May 21, 2012

Arizona Must Continue Offering Benefits to Same-Sex Partners of State Employees

Last Tuesday, the Ninth Circuit upheld an injunction that blocked an Arizona law that would have eliminated health care benefits for same-sex partners of state employees.

Before 2008, health insurance benefits for dependents of Arizona state employees were available only to the spouses and children of those employees. In April of 2008, then-Governor Janet Napolitano implemented a change to the definition of “dependent” to include men and women who live with but are not married to state employees. This expansion of benefits to same-sex and opposite-sex domestic partners increased the State’s health insurance costs by approximately $3-4 million in 2008-2009 and over $5 million in 2009-2010, according to court documents. Therefore, in an effort to reduce state expenditures, Arizona Governor Jan Brewer signed a bill in September 2009 that eliminates dependent coverage for non-spouse domestic partners of state employees whether they are of the same or the opposite sex. A group of gay and lesbian state employees filed suit in federal district court, claiming that the law violated their constitutional rights.

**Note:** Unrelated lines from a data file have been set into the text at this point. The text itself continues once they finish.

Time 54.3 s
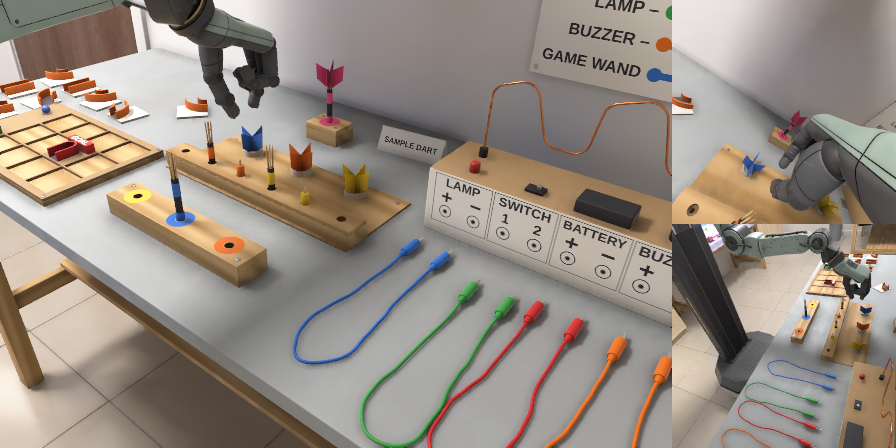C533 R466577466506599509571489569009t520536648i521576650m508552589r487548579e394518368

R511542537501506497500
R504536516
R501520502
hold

The State argued that the policy was neutral because it treated all unmarried employees equally. The district court agreed that the law was not discriminatory on its face because it affected both same-sex and opposite-sex couples, but held that the law had a discriminatory effect because opposite-sex couples could retain their health coverage by marrying, but same-sex couples could not due to a constitutional amendment in Arizona defining marriage as a union between a man and a woman. As a result, the district court granted a preliminary injunction temporarily barring the State from enforcing the law against gay and lesbian state employees and their domestic partners.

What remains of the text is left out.